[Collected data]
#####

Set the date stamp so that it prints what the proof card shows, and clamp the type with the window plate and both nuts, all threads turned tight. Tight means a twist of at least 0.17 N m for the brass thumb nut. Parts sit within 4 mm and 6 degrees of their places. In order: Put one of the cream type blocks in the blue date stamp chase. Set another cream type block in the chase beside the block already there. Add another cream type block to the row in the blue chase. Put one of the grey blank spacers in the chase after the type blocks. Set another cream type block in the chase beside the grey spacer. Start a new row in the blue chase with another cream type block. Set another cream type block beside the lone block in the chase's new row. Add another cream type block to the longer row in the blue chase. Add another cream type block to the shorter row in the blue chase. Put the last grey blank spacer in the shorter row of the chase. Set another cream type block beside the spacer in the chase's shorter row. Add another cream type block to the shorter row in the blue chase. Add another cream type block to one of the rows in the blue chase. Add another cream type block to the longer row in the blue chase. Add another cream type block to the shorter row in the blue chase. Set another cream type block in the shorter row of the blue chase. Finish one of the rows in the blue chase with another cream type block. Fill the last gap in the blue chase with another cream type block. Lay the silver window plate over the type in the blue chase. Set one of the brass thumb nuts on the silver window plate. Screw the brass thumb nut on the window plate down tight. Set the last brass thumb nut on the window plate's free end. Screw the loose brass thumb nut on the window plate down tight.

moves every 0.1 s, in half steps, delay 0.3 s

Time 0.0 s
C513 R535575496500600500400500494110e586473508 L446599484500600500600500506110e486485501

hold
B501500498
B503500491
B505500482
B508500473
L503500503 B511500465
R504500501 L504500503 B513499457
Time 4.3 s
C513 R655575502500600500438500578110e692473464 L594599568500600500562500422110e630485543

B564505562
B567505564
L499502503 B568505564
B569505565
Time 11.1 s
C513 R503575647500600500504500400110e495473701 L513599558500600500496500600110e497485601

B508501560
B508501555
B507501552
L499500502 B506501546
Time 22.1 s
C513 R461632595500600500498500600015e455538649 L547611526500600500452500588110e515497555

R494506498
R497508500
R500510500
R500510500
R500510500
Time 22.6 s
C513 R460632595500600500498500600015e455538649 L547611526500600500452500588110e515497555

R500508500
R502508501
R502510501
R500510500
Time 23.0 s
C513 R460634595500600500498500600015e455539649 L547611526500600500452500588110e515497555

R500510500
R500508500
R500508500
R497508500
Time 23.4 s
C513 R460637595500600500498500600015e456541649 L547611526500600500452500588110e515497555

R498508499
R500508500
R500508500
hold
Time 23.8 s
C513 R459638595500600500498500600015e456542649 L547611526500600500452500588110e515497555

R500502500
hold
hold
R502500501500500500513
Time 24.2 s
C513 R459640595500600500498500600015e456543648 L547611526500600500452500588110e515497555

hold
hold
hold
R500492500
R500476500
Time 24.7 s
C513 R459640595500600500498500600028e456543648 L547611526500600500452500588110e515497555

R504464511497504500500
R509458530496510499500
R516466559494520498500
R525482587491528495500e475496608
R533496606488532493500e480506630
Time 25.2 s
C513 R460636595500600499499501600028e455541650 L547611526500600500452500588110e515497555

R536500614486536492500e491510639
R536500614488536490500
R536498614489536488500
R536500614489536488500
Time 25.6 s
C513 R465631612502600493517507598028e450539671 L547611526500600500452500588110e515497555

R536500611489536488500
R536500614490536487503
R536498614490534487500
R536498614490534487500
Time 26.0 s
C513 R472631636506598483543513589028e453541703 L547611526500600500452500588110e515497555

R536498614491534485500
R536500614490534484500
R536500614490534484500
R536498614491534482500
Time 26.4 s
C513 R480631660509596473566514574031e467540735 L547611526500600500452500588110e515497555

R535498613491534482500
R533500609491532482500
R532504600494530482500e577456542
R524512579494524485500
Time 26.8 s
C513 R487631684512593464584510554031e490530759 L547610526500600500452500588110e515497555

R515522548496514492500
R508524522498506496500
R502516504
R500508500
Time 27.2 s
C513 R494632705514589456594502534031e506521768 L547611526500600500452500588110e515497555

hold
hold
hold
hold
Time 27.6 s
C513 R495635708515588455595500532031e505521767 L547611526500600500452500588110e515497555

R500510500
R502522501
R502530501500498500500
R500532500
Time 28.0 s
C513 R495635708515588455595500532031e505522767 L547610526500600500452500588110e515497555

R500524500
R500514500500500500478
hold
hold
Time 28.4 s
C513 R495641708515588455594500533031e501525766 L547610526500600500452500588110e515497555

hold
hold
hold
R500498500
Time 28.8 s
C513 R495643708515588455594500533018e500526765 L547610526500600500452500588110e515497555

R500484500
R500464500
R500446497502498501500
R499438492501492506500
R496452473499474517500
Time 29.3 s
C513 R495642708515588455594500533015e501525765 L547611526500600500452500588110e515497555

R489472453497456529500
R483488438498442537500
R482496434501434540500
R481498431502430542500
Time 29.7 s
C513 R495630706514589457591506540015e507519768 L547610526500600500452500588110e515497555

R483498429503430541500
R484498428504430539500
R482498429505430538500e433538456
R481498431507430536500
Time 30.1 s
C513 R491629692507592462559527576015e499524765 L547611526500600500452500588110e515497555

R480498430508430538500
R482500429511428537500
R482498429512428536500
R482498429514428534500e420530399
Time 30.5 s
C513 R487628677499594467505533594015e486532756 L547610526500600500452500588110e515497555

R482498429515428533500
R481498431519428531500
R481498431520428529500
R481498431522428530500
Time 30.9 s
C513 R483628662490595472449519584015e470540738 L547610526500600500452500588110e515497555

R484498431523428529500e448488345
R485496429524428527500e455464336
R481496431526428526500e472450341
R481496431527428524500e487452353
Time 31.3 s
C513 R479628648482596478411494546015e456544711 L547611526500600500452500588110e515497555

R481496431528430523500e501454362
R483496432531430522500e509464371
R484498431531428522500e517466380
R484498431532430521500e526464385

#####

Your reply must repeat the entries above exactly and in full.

Set the date stamp so that it prints what the proof card shows, and clamp the type with the window plate and both nuts, all threads turned tight. Tight means a twist of at least 0.17 N m for the brass thumb nut. Parts sit within 4 mm and 6 degrees of their places. In order: Put one of the cream type blocks in the blue date stamp chase. Set another cream type block in the chase beside the block already there. Add another cream type block to the row in the blue chase. Put one of the grey blank spacers in the chase after the type blocks. Set another cream type block in the chase beside the grey spacer. Start a new row in the blue chase with another cream type block. Set another cream type block beside the lone block in the chase's new row. Add another cream type block to the longer row in the blue chase. Add another cream type block to the shorter row in the blue chase. Put the last grey blank spacer in the shorter row of the chase. Set another cream type block beside the spacer in the chase's shorter row. Add another cream type block to the shorter row in the blue chase. Add another cream type block to one of the rows in the blue chase. Add another cream type block to the longer row in the blue chase. Add another cream type block to the shorter row in the blue chase. Set another cream type block in the shorter row of the blue chase. Finish one of the rows in the blue chase with another cream type block. Fill the last gap in the blue chase with another cream type block. Lay the silver window plate over the type in the blue chase. Set one of the brass thumb nuts on the silver window plate. Screw the brass thumb nut on the window plate down tight. Set the last brass thumb nut on the window plate's free end. Screw the loose brass thumb nut on the window plate down tight.

moves every 0.1 s, in half steps, delay 0.3 s

Time 0.0 s
C513 R535575496500600500400500494110e586473508 L446599484500600500600500506110e486485501

hold
B501500498
B503500491
B505500482
B508500473
L503500503 B511500465
R504500501 L504500503 B513499457
Time 4.3 s
C513 R655575502500600500438500578110e692473464 L594599568500600500562500422110e630485543

B564505562
B567505564
L499502503 B568505564
B569505565
Time 11.1 s
C513 R503575647500600500504500400110e495473701 L513599558500600500496500600110e497485601

B508501560
B508501555
B507501552
L499500502 B506501546
Time 22.1 s
C513 R461632595500600500498500600015e455538649 L547611526500600500452500588110e515497555

R494506498
R497508500
R500510500
R500510500
R500510500
Time 22.6 s
C513 R460632595500600500498500600015e455538649 L547611526500600500452500588110e515497555

R500508500
R502508501
R502510501
R500510500
Time 23.0 s
C513 R460634595500600500498500600015e455539649 L547611526500600500452500588110e515497555

R500510500
R500508500
R500508500
R497508500
Time 23.4 s
C513 R460637595500600500498500600015e456541649 L547611526500600500452500588110e515497555

R498508499
R500508500
R500508500
hold
Time 23.8 s
C513 R459638595500600500498500600015e456542649 L547611526500600500452500588110e515497555

R500502500
hold
hold
R502500501500500500513
Time 24.2 s
C513 R459640595500600500498500600015e456543648 L547611526500600500452500588110e515497555

hold
hold
hold
R500492500
R500476500
Time 24.7 s
C513 R459640595500600500498500600028e456543648 L547611526500600500452500588110e515497555

R504464511497504500500
R509458530496510499500
R516466559494520498500
R525482587491528495500e475496608
R533496606488532493500e480506630
Time 25.2 s
C513 R460636595500600499499501600028e455541650 L547611526500600500452500588110e515497555

R536500614486536492500e491510639
R536500614488536490500
R536498614489536488500
R536500614489536488500
Time 25.6 s
C513 R465631612502600493517507598028e450539671 L547611526500600500452500588110e515497555

R536500611489536488500
R536500614490536487503
R536498614490534487500
R536498614490534487500
Time 26.0 s
C513 R472631636506598483543513589028e453541703 L547611526500600500452500588110e515497555

R536498614491534485500
R536500614490534484500
R536500614490534484500
R536498614491534482500
Time 26.4 s
C513 R480631660509596473566514574031e467540735 L547611526500600500452500588110e515497555

R535498613491534482500
R533500609491532482500
R532504600494530482500e577456542
R524512579494524485500
Time 26.8 s
C513 R487631684512593464584510554031e490530759 L547610526500600500452500588110e515497555

R515522548496514492500
R508524522498506496500
R502516504
R500508500
Time 27.2 s
C513 R494632705514589456594502534031e506521768 L547611526500600500452500588110e515497555

hold
hold
hold
hold
Time 27.6 s
C513 R495635708515588455595500532031e505521767 L547611526500600500452500588110e515497555

R500510500
R502522501
R502530501500498500500
R500532500
Time 28.0 s
C513 R495635708515588455595500532031e505522767 L547610526500600500452500588110e515497555

R500524500
R500514500500500500478
hold
hold
Time 28.4 s
C513 R495641708515588455594500533031e501525766 L547610526500600500452500588110e515497555

hold
hold
hold
R500498500
Time 28.8 s
C513 R495643708515588455594500533018e500526765 L547610526500600500452500588110e515497555

R500484500
R500464500
R500446497502498501500
R499438492501492506500
R496452473499474517500
Time 29.3 s
C513 R495642708515588455594500533015e501525765 L547611526500600500452500588110e515497555

R489472453497456529500
R483488438498442537500
R482496434501434540500
R481498431502430542500
Time 29.7 s
C513 R495630706514589457591506540015e507519768 L547610526500600500452500588110e515497555

R483498429503430541500
R484498428504430539500
R482498429505430538500e433538456
R481498431507430536500
Time 30.1 s
C513 R491629692507592462559527576015e499524765 L547611526500600500452500588110e515497555

R480498430508430538500
R482500429511428537500
R482498429512428536500
R482498429514428534500e420530399
Time 30.5 s
C513 R487628677499594467505533594015e486532756 L547610526500600500452500588110e515497555

R482498429515428533500
R481498431519428531500
R481498431520428529500
R481498431522428530500
Time 30.9 s
C513 R483628662490595472449519584015e470540738 L547610526500600500452500588110e515497555

R484498431523428529500e448488345
R485496429524428527500e455464336
R481496431526428526500e472450341
R481496431527428524500e487452353
Time 31.3 s
C513 R479628648482596478411494546015e456544711 L547611526500600500452500588110e515497555

R481496431528430523500e501454362
R483496432531430522500e509464371
R484498431531428522500e517466380
R484498431532430521500e526464385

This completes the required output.